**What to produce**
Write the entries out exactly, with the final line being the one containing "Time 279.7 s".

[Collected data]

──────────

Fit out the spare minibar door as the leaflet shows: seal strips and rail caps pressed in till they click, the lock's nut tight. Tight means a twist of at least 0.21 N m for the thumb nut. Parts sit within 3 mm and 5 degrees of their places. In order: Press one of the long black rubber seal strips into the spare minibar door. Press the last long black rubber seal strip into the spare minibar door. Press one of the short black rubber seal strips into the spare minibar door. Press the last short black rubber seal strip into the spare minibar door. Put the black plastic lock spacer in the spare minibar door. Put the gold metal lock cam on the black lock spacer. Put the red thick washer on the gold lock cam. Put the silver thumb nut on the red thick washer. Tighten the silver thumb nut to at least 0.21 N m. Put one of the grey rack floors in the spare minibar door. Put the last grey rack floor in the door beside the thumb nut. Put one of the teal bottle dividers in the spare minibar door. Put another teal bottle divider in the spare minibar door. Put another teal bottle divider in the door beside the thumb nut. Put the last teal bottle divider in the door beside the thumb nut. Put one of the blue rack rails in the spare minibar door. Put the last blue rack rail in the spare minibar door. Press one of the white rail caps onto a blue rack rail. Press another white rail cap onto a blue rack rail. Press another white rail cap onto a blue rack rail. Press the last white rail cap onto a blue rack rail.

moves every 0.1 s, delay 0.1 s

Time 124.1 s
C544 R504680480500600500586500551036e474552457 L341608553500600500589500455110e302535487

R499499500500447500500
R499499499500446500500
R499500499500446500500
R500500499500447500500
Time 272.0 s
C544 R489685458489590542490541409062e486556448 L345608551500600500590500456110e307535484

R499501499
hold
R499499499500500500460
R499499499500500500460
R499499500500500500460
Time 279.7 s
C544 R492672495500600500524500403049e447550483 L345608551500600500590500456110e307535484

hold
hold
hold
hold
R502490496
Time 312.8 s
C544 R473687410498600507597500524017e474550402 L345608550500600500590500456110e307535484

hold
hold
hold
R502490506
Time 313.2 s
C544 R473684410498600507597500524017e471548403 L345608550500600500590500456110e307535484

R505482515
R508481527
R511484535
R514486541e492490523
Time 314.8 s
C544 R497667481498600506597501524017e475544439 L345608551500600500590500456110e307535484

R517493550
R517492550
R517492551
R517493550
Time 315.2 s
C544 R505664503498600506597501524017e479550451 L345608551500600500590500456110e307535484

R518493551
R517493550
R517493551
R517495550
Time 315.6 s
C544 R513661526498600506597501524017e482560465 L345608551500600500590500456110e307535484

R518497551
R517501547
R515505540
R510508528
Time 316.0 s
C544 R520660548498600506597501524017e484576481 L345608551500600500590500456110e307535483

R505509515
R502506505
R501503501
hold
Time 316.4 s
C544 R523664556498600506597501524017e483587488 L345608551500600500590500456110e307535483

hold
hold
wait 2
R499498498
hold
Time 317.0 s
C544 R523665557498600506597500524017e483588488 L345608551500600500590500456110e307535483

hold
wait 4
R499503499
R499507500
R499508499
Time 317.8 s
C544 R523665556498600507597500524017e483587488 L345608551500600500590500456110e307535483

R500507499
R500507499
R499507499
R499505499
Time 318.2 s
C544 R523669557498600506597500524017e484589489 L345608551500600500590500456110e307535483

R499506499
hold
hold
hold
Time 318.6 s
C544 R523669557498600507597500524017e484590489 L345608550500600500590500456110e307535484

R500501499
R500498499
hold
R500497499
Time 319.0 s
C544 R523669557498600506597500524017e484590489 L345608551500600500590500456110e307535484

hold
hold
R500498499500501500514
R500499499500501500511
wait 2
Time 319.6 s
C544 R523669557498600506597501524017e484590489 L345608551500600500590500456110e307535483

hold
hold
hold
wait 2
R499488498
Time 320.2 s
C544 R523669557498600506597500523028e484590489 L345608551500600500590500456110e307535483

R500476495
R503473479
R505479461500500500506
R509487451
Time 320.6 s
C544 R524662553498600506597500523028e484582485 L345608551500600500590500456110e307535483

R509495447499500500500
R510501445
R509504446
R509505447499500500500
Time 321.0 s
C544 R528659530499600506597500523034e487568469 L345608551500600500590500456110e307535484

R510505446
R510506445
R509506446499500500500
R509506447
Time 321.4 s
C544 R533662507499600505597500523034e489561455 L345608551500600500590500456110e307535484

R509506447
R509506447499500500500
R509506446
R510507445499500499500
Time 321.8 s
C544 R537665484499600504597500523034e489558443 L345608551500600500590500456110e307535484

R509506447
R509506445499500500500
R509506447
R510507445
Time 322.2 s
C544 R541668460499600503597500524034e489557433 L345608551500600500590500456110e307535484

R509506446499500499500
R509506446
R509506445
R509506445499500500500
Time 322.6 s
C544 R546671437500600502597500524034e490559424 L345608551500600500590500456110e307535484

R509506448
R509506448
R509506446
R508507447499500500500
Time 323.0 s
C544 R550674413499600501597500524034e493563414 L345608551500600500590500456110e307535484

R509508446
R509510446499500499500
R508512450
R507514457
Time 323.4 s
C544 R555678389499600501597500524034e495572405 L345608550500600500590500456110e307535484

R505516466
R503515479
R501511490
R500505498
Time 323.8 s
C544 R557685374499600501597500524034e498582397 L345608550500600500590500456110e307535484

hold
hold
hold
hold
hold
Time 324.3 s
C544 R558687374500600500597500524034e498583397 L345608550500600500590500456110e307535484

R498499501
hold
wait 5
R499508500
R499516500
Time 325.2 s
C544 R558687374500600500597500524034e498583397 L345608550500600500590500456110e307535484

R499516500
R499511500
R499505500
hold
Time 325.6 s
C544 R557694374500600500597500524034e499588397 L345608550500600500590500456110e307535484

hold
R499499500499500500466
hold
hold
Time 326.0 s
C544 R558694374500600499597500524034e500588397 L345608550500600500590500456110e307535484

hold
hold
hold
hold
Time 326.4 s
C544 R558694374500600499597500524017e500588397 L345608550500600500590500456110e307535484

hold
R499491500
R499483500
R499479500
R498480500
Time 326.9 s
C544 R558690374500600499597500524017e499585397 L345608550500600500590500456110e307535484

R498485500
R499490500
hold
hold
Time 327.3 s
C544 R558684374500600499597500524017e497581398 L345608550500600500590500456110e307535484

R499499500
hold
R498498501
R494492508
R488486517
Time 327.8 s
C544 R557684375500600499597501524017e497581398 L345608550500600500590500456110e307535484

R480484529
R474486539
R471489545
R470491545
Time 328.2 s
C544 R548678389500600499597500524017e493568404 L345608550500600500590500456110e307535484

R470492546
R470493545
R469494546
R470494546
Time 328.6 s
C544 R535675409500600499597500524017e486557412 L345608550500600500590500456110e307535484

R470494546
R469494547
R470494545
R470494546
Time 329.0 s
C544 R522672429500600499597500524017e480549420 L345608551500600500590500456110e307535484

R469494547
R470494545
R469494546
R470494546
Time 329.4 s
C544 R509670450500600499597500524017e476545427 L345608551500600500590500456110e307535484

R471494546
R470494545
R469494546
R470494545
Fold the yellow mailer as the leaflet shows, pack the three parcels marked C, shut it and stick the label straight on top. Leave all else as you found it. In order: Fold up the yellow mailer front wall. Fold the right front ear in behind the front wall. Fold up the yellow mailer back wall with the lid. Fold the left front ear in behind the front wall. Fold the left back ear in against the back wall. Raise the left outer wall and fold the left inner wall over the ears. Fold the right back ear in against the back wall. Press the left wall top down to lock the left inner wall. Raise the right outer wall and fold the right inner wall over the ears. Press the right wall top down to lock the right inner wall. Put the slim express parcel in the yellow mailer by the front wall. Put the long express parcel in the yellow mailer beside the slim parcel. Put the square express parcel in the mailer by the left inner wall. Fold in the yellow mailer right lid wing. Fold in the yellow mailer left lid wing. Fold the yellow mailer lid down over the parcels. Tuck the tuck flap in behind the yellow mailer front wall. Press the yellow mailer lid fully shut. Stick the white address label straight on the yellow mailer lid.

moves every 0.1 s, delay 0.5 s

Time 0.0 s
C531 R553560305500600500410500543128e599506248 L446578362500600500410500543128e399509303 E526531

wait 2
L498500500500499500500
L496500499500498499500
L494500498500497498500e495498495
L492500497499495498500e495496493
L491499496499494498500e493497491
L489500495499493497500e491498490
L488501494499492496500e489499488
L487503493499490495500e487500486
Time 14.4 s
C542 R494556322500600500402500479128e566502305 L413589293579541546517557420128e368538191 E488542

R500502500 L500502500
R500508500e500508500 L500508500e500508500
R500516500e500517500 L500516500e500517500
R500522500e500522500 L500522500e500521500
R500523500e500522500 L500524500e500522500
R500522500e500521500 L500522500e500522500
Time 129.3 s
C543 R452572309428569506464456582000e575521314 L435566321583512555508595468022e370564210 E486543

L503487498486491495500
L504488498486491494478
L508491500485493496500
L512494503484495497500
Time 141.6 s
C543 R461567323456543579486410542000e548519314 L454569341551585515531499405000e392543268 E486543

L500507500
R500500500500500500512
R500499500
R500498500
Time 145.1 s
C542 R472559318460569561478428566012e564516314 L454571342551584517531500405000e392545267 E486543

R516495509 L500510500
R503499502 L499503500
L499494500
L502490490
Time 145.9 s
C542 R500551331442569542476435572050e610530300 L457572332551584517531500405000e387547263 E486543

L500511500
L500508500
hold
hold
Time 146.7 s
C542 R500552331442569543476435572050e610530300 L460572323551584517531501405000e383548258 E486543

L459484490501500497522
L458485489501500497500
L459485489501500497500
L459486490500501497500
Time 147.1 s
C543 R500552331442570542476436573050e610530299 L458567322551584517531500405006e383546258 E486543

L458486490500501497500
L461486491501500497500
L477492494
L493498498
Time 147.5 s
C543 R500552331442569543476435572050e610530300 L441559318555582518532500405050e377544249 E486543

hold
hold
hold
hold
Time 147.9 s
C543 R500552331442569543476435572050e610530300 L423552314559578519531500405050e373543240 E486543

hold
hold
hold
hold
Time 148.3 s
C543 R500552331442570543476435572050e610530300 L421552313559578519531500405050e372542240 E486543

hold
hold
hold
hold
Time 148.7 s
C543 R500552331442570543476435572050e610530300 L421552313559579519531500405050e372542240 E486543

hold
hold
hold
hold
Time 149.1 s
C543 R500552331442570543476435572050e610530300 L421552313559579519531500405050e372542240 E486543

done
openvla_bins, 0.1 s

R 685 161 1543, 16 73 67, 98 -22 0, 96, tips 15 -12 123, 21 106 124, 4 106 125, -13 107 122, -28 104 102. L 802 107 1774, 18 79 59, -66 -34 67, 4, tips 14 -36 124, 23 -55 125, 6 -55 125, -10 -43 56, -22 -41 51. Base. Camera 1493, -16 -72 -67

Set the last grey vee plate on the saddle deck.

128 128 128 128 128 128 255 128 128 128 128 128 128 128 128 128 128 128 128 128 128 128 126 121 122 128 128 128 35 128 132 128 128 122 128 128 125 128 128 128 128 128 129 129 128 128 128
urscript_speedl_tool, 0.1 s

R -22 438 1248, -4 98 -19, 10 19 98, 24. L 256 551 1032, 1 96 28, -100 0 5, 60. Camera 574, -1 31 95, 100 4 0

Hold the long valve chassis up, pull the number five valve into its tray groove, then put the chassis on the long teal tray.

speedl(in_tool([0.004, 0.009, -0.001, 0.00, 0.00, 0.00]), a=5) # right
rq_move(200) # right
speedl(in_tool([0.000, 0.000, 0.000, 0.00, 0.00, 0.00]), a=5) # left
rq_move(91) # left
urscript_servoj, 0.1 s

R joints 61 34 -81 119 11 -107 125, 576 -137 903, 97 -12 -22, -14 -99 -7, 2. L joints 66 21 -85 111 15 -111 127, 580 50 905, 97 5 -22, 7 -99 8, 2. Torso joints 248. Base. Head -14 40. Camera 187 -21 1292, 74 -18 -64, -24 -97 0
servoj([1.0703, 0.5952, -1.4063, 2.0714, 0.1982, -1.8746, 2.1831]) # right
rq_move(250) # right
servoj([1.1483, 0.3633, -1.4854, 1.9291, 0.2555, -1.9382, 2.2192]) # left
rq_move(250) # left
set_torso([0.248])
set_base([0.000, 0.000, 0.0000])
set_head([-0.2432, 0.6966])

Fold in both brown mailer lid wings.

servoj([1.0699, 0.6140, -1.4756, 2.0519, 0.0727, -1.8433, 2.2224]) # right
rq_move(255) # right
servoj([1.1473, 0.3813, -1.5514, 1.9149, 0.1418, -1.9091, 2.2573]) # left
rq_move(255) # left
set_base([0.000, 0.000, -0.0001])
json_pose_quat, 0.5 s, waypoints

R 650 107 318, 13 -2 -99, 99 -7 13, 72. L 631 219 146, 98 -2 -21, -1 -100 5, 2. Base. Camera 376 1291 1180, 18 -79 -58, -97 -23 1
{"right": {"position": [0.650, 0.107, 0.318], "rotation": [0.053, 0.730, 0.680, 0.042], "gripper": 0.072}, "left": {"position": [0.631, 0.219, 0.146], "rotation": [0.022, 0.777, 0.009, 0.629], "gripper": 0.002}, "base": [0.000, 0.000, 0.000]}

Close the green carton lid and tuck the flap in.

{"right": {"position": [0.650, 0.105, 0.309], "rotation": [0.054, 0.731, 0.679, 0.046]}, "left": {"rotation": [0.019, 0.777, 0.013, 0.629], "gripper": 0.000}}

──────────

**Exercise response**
Fit out the spare minibar door as the leaflet shows: seal strips and rail caps pressed in till they click, the lock's nut tight. Tight means a twist of at least 0.21 N m for the thumb nut. Parts sit within 3 mm and 5 degrees of their places. In order: Press one of the long black rubber seal strips into the spare minibar door. Press the last long black rubber seal strip into the spare minibar door. Press one of the short black rubber seal strips into the spare minibar door. Press the last short black rubber seal strip into the spare minibar door. Put the black plastic lock spacer in the spare minibar door. Put the gold metal lock cam on the black lock spacer. Put the red thick washer on the gold lock cam. Put the silver thumb nut on the red thick washer. Tighten the silver thumb nut to at least 0.21 N m. Put one of the grey rack floors in the spare minibar door. Put the last grey rack floor in the door beside the thumb nut. Put one of the teal bottle dividers in the spare minibar door. Put another teal bottle divider in the spare minibar door. Put another teal bottle divider in the door beside the thumb nut. Put the last teal bottle divider in the door beside the thumb nut. Put one of the blue rack rails in the spare minibar door. Put the last blue rack rail in the spare minibar door. Press one of the white rail caps onto a blue rack rail. Press another white rail cap onto a blue rack rail. Press another white rail cap onto a blue rack rail. Press the last white rail cap onto a blue rack rail.

moves every 0.1 s, delay 0.1 s

Time 124.1 s
C544 R504680480500600500586500551036e474552457 L341608553500600500589500455110e302535487

R499499500500447500500
R499499499500446500500
R499500499500446500500
R500500499500447500500
Time 272.0 s
C544 R489685458489590542490541409062e486556448 L345608551500600500590500456110e307535484

R499501499
hold
R499499499500500500460
R499499499500500500460
R499499500500500500460
Time 279.7 s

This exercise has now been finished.